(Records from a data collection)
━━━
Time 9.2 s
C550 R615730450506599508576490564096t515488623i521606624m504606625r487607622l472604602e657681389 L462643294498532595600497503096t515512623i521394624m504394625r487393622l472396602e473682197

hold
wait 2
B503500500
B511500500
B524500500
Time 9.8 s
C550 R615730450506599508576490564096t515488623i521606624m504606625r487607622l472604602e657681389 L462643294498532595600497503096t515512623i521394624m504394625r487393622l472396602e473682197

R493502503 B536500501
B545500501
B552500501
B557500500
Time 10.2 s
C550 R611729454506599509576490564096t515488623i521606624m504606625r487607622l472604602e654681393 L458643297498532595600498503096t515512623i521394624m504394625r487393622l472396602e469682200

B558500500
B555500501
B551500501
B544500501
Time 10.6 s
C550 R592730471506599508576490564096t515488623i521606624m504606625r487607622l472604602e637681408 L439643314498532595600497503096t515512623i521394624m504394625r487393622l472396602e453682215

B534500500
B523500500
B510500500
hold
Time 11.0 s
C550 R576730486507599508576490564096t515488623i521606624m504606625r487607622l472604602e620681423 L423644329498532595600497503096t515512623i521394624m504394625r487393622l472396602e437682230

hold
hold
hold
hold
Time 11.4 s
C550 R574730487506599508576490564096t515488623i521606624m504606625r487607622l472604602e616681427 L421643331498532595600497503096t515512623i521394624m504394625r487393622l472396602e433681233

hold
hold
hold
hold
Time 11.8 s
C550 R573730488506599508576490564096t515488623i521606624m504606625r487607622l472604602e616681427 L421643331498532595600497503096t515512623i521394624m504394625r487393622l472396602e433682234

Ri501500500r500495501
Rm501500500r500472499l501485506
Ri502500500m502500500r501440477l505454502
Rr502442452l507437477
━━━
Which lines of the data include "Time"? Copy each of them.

Time 9.2 s
Time 9.8 s
Time 10.2 s
Time 10.6 s
Time 11.0 s
Time 11.4 s
Time 11.8 s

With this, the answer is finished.